Japan Geoscience Union Meeting 2018

Presentation information

[EE] Oral

H (Human Geosciences) » H-CG Complex & General

[H-CG22] Global Land Programme and Regional/Global Sustainability

Sun. May 20, 2018 9:00 AM - 10:30 AM 202 (2F International Conference Hall, Makuhari Messe)

convener:Yukio Himiyama(Emeritus Professor, Hokkaido University of Education), Shigeko Haruyama(Department of Environmental Science, Graduate School of Bioresouces,Mie University), Qinxue Wang(国立研究開発法人 国立環境研究所), Chairperson:Himiyama Yukio(Emeritus Professor of Hokkaido University of Education), Rustiadi Ernan(Bogor Agricultural University)

9:45 AM - 10:00 AM

[HCG22-04] Risk assessment of drought disaster for maize based on integrating multi-sources data

*Xiaojing LIU1,2, Qinxue WANG1 (1.National Institute for Environmental Studies, 2.Jilin Normal University)
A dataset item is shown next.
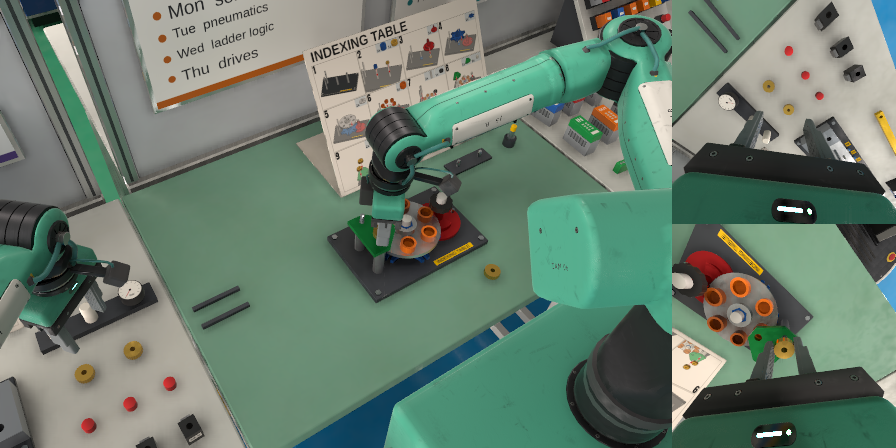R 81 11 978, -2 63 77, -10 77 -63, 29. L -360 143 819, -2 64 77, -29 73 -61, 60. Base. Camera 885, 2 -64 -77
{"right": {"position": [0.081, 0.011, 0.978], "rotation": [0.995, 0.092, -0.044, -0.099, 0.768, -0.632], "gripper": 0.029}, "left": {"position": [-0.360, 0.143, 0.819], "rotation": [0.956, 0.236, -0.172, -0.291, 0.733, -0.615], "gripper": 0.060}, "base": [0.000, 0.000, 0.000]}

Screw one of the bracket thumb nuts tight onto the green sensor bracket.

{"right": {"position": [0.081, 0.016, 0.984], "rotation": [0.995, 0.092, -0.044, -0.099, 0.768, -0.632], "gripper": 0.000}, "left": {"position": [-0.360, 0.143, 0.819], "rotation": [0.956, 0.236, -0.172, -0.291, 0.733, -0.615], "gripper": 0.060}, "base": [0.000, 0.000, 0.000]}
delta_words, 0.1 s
Keywords:risk assessment, drought disaster, maize, multi-sources data, Liaoning Province in China

Risk assessment of drought disaster can promptly provide the development of drought and the accurate decision basis for prevention and reduction of disaster for government and farmers. The traditional studies on drought disaster risk were based on the ground point data, which were unable to realize the continuity of space and the timeliness. However, remote sensing data in adequate spatial and temporal resolution can overcome these limitations, and can better monitor the crop in large area dynamically.
This study presents a methodology for dynamic risk analysis and assessment of drought disaster to maize production based on remote sensing data and GIS from the viewpoints of climatology, geography and disaster science. The case study area was the northwest of Liaoning Province in China, where the maize sown area accounts for 67%, and the frequency of drought occurrence in 30 years (1980-2009) is more than 50%.
A model of dynamic risk assessment of drought disaster was established based on risk formation theory of natural disaster, and the expression of risk by integrating multi-sources data, such as precipitation anomaly percentage (PAP), landform slope, soil types and land use types, as well as vegetation condition index(VCI) and temperature condition index(TCI). The model has been verified against reduction in maize yield caused by drought.
The results showed that: (1) there was a low risk for maize in the north and an extremely high risk in the south and west during the sowing stage; (2) although the low-risk area declined and extremely high-risk area increased, there was a trend of polarization that low risk was in the northeast and extremely high risk was in the southwest in the seedling stage; (3) the south of the study area had extremely high drought risk in the jointing stage; (4) there was especially worst drought in the west and central parts in heading stage; and (5) the rainfall decreased from east to west, and the least rainfall was in the central parts which suffered the most serious drought in the filling-ripening stage. These results obtained in this study can provide the latest information of regional drought disaster and the decision-making basis of disaster prevention and mitigation for government management and farmers.
This study was funded by the National Natural Science Foundation of China under Grant Nos.41071326 and 41501559.